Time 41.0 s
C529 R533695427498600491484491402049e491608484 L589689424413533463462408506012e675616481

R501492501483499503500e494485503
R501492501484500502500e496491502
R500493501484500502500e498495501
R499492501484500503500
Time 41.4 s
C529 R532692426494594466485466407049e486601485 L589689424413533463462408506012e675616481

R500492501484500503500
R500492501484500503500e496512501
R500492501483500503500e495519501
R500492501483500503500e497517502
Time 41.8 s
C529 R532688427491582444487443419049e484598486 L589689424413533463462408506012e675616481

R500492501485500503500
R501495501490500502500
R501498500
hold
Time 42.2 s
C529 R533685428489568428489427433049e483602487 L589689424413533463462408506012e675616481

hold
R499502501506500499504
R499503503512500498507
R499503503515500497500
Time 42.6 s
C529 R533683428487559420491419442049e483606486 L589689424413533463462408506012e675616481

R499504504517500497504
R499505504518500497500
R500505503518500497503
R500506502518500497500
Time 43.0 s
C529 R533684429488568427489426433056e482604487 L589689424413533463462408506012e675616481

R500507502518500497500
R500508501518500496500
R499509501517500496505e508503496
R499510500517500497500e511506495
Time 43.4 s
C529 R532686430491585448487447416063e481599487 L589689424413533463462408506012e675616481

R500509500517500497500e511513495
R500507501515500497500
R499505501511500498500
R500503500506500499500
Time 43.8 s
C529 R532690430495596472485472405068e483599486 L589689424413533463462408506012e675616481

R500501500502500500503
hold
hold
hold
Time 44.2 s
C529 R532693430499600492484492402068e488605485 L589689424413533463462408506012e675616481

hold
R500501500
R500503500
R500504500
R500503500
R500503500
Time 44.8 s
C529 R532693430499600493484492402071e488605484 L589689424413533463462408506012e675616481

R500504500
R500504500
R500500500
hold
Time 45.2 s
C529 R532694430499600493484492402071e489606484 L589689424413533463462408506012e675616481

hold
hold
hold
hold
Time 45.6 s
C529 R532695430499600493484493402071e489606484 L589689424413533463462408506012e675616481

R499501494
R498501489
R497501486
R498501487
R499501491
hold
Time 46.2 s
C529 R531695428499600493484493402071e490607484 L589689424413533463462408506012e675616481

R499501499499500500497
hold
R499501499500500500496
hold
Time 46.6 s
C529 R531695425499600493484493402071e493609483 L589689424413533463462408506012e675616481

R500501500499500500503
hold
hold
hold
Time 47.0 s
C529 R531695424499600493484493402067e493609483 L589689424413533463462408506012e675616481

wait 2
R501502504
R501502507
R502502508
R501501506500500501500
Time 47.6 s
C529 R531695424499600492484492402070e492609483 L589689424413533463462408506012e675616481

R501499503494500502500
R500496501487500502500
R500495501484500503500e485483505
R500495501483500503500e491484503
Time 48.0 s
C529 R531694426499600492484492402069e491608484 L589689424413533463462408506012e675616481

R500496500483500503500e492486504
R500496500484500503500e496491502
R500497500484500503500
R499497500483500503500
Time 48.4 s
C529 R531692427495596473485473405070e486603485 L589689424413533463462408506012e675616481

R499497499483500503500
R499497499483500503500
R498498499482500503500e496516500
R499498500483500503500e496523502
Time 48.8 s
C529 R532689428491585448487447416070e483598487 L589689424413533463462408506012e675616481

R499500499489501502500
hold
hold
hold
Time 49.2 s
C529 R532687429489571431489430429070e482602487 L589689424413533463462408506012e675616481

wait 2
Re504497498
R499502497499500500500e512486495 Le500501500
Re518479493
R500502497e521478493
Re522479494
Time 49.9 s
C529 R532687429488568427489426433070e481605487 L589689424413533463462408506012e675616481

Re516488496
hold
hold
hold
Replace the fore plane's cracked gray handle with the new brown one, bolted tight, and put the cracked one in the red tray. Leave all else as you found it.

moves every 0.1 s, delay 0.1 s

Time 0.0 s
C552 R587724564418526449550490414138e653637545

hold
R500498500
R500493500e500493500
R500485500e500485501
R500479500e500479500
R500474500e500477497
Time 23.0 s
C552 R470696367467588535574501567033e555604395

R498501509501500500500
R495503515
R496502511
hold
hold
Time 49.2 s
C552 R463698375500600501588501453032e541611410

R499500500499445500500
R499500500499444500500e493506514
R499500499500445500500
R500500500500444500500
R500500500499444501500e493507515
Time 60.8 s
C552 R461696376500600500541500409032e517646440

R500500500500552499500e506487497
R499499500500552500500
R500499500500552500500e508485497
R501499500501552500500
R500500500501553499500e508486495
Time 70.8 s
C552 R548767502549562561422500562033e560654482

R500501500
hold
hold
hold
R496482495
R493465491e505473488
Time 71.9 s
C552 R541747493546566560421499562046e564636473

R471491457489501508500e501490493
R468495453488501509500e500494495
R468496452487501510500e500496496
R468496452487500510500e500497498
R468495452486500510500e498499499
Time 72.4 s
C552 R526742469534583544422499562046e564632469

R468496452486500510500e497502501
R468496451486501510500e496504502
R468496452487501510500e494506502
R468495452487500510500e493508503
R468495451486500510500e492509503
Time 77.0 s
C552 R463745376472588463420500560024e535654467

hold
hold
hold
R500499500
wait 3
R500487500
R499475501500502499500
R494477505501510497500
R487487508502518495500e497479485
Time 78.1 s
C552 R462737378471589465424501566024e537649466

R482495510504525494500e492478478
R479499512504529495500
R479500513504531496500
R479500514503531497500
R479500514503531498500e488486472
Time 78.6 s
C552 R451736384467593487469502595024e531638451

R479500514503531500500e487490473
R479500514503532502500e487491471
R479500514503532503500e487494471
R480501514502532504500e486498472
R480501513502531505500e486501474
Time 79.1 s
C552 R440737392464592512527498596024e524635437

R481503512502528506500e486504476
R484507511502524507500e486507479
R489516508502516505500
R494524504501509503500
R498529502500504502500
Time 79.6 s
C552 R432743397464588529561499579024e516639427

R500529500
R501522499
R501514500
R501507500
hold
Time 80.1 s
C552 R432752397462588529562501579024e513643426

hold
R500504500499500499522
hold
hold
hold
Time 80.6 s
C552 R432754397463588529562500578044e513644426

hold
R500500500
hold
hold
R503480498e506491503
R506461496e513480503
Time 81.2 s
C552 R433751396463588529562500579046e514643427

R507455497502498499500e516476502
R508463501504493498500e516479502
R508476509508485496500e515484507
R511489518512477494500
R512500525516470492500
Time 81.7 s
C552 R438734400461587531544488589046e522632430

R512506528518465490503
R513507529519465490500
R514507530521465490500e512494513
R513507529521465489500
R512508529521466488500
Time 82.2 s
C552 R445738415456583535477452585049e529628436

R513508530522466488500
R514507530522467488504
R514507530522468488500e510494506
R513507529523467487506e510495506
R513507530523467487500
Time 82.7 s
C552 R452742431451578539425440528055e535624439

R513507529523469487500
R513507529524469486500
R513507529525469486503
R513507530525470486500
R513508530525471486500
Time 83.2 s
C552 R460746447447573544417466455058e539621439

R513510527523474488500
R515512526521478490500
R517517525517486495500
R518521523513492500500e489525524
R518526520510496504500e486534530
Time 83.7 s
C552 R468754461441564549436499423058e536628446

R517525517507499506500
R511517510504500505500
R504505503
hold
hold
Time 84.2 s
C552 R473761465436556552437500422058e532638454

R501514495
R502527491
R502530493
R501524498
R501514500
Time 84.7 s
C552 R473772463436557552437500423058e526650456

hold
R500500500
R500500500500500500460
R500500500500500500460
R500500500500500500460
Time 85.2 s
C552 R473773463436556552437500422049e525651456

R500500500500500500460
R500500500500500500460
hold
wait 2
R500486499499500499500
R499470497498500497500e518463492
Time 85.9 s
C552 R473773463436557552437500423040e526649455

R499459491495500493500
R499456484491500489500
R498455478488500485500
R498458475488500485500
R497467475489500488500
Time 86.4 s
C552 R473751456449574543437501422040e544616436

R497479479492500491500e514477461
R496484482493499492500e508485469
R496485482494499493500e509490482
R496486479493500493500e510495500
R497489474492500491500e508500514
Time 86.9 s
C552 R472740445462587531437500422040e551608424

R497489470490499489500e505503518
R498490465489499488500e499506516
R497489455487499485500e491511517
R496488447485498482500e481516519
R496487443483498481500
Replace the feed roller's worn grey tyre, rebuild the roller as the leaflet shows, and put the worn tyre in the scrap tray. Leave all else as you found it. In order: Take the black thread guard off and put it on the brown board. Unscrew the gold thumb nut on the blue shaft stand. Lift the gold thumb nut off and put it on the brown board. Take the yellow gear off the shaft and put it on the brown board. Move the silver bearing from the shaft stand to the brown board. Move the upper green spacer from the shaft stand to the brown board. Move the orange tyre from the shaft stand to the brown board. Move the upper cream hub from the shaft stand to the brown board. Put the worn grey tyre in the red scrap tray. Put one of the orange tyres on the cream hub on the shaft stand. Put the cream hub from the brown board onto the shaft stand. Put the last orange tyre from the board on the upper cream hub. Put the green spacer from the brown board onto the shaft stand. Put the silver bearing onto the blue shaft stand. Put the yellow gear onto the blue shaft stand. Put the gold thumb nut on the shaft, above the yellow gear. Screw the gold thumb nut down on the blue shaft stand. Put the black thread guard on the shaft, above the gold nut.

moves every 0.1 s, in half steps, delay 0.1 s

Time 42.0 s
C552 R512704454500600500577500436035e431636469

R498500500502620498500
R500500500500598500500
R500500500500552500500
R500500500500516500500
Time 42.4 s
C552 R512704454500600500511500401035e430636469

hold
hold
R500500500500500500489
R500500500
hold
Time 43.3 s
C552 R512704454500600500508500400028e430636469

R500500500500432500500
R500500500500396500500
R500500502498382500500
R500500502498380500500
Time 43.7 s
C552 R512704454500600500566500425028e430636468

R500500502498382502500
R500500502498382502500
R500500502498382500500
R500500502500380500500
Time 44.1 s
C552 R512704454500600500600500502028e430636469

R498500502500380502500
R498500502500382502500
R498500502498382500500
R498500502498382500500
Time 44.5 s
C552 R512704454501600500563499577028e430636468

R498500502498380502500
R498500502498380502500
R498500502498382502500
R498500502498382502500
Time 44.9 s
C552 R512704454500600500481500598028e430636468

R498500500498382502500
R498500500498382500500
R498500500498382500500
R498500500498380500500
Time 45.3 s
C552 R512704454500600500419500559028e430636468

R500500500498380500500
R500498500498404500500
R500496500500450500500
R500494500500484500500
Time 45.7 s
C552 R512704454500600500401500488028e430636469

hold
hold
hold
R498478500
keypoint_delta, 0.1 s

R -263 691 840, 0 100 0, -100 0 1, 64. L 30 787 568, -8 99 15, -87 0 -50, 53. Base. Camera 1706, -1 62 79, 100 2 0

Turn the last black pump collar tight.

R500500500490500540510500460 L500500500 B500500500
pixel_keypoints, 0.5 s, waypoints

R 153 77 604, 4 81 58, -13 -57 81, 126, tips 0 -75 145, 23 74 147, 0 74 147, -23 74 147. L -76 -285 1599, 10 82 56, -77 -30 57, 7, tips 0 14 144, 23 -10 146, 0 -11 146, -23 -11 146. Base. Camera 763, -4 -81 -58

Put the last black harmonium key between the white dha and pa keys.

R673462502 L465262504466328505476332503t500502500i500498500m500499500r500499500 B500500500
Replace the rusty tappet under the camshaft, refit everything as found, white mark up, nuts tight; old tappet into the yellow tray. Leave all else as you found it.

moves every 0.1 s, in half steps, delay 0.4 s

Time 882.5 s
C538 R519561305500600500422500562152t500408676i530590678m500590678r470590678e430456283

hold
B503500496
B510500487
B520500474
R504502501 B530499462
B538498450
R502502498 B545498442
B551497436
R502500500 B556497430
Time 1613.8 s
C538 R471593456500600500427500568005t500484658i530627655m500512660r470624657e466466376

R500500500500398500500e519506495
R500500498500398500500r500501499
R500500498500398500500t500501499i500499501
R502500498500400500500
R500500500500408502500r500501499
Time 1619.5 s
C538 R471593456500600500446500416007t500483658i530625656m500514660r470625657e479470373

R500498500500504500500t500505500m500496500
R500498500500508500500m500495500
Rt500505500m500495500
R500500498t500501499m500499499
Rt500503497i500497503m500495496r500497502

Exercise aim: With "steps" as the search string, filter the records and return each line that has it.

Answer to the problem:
moves every 0.1 s, in half steps, delay 0.1 s
moves every 0.1 s, in half steps, delay 0.4 s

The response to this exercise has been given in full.